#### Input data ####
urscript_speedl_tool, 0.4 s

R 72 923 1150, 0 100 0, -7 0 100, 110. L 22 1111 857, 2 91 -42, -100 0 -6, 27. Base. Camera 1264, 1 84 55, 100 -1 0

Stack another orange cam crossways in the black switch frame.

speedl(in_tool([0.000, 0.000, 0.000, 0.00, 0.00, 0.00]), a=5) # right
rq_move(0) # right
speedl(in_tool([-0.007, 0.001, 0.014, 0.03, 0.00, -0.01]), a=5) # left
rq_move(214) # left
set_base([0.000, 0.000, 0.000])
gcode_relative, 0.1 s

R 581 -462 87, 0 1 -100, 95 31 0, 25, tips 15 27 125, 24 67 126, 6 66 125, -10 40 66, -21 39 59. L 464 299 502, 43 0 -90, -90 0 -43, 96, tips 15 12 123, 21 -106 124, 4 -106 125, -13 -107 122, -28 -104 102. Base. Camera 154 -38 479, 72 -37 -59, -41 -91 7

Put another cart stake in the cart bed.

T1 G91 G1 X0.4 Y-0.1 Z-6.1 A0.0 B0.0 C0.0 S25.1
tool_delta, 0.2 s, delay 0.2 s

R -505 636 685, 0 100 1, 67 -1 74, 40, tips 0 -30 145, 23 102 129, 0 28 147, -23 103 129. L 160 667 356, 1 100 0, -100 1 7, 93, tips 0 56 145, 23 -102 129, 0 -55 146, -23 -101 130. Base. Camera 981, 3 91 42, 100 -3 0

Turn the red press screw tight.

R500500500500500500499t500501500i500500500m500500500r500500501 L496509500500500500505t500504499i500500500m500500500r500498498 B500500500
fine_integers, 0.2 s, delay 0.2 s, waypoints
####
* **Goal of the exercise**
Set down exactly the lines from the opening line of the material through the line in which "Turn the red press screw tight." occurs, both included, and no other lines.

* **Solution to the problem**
urscript_speedl_tool, 0.4 s

R 72 923 1150, 0 100 0, -7 0 100, 110. L 22 1111 857, 2 91 -42, -100 0 -6, 27. Base. Camera 1264, 1 84 55, 100 -1 0

Stack another orange cam crossways in the black switch frame.

speedl(in_tool([0.000, 0.000, 0.000, 0.00, 0.00, 0.00]), a=5) # right
rq_move(0) # right
speedl(in_tool([-0.007, 0.001, 0.014, 0.03, 0.00, -0.01]), a=5) # left
rq_move(214) # left
set_base([0.000, 0.000, 0.000])
gcode_relative, 0.1 s

R 581 -462 87, 0 1 -100, 95 31 0, 25, tips 15 27 125, 24 67 126, 6 66 125, -10 40 66, -21 39 59. L 464 299 502, 43 0 -90, -90 0 -43, 96, tips 15 12 123, 21 -106 124, 4 -106 125, -13 -107 122, -28 -104 102. Base. Camera 154 -38 479, 72 -37 -59, -41 -91 7

Put another cart stake in the cart bed.

T1 G91 G1 X0.4 Y-0.1 Z-6.1 A0.0 B0.0 C0.0 S25.1
tool_delta, 0.2 s, delay 0.2 s

R -505 636 685, 0 100 1, 67 -1 74, 40, tips 0 -30 145, 23 102 129, 0 28 147, -23 103 129. L 160 667 356, 1 100 0, -100 1 7, 93, tips 0 56 145, 23 -102 129, 0 -55 146, -23 -101 130. Base. Camera 981, 3 91 42, 100 -3 0

Turn the red press screw tight.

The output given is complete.